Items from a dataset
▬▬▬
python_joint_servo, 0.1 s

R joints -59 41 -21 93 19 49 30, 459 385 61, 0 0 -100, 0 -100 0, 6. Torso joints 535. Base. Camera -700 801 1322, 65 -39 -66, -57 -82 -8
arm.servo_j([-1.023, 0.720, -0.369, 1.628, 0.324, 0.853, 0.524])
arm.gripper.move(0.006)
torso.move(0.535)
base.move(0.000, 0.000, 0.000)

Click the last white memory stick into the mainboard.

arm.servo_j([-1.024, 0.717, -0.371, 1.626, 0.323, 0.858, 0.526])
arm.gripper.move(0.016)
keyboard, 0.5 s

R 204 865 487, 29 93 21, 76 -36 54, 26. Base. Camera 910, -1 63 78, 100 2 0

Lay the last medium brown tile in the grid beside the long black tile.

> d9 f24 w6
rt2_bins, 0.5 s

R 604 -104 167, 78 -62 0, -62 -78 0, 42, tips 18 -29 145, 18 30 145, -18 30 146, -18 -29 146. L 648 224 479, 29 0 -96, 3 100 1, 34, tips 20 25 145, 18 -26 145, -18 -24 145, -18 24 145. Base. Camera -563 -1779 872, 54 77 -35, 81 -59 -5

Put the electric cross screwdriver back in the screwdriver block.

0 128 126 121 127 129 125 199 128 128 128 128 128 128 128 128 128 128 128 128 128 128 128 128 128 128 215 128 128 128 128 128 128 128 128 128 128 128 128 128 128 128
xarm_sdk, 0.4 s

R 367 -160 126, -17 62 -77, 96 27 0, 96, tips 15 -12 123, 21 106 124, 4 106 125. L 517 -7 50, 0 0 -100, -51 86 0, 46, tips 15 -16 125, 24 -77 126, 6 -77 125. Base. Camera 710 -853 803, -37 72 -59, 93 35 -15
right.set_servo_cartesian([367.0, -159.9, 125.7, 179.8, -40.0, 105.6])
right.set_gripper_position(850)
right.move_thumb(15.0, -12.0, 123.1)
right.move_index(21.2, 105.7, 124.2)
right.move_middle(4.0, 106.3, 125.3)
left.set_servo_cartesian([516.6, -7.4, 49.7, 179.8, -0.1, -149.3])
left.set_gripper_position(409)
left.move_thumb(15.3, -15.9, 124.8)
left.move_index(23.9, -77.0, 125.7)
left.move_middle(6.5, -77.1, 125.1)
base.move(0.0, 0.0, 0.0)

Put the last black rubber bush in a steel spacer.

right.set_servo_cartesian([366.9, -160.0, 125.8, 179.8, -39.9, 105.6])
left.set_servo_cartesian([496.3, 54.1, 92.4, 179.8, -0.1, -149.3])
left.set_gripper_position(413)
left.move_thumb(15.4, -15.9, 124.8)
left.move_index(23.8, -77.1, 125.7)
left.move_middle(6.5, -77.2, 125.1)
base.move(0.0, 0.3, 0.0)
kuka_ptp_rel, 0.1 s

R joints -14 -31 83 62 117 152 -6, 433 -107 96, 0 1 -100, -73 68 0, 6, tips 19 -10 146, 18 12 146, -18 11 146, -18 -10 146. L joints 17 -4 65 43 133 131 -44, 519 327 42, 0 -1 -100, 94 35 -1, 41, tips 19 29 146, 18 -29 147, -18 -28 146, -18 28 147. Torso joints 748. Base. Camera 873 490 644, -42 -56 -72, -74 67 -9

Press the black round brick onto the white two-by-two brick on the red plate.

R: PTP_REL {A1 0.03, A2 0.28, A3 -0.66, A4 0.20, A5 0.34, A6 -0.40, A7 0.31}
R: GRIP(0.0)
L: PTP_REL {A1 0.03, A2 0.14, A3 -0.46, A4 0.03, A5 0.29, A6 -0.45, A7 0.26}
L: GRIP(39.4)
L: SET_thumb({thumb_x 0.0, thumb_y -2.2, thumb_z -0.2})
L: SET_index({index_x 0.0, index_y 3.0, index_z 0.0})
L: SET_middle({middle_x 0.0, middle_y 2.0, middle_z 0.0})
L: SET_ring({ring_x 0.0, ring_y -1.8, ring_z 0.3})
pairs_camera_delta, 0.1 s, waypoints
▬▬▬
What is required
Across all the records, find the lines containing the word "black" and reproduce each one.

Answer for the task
Lay the last medium brown tile in the grid beside the long black tile.
Put the last black rubber bush in a steel spacer.
Press the black round brick onto the white two-by-two brick on the red plate.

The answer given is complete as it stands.